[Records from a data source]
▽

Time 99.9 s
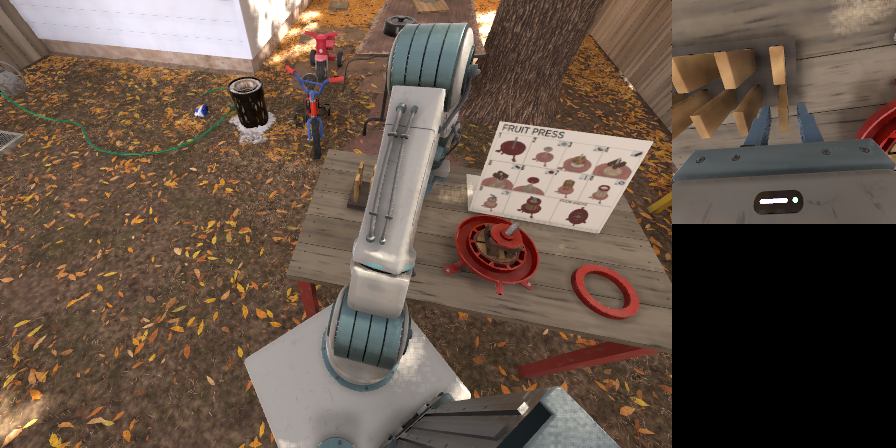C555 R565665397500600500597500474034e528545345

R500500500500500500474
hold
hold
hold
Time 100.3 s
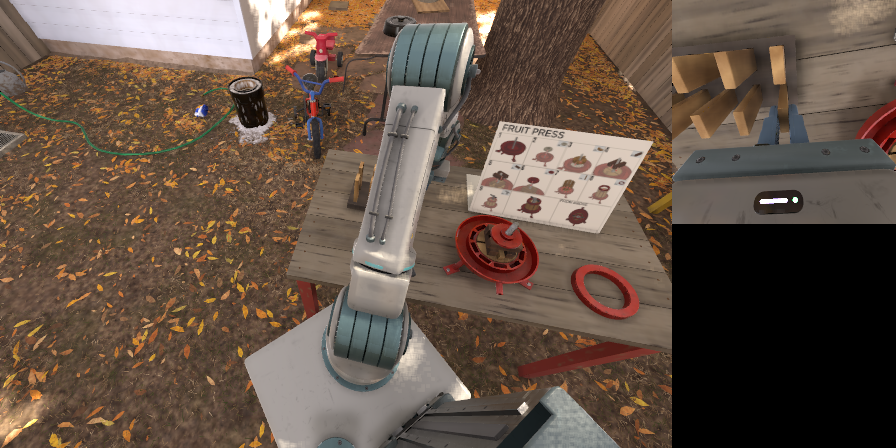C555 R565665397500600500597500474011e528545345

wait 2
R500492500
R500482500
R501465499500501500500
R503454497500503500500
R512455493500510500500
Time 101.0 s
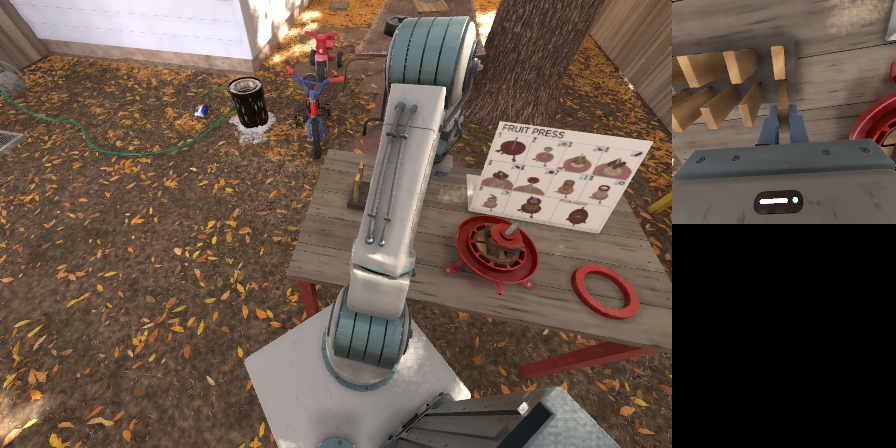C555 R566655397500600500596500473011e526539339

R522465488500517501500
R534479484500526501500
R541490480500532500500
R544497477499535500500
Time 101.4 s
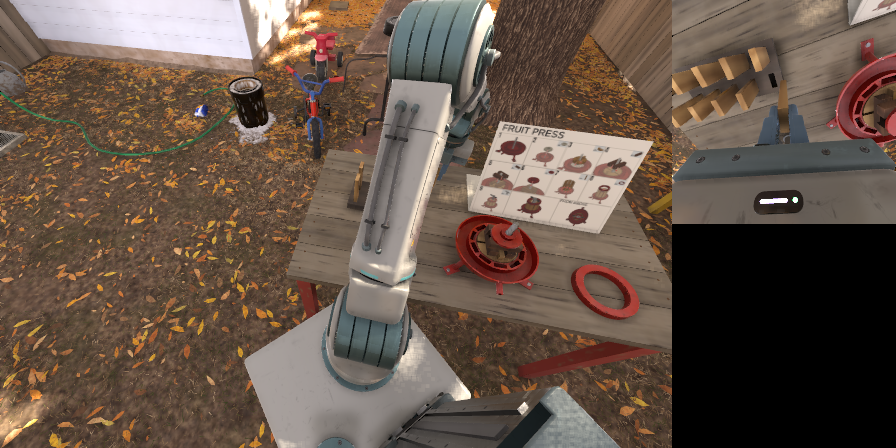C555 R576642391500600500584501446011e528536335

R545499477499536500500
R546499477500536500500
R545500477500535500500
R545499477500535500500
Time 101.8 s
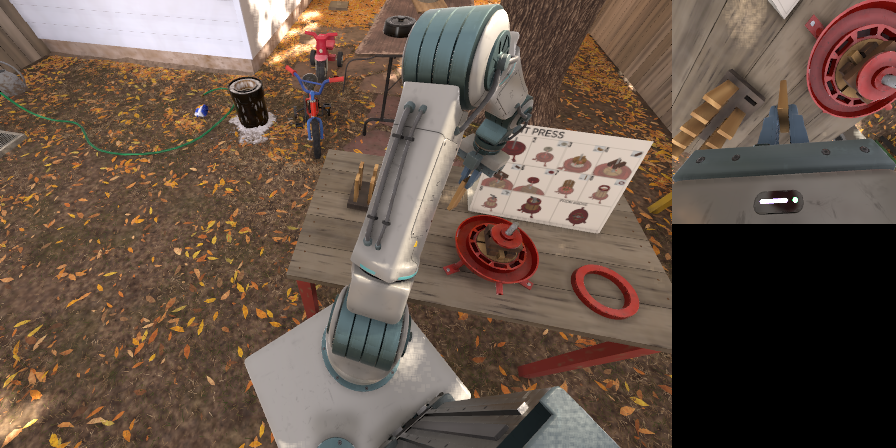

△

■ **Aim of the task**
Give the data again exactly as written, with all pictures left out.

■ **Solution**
Time 99.9 s
C555 R565665397500600500597500474034e528545345

R500500500500500500474
hold
hold
hold
Time 100.3 s
C555 R565665397500600500597500474011e528545345

wait 2
R500492500
R500482500
R501465499500501500500
R503454497500503500500
R512455493500510500500
Time 101.0 s
C555 R566655397500600500596500473011e526539339

R522465488500517501500
R534479484500526501500
R541490480500532500500
R544497477499535500500
Time 101.4 s
C555 R576642391500600500584501446011e528536335

R545499477499536500500
R546499477500536500500
R545500477500535500500
R545499477500535500500
Time 101.8 s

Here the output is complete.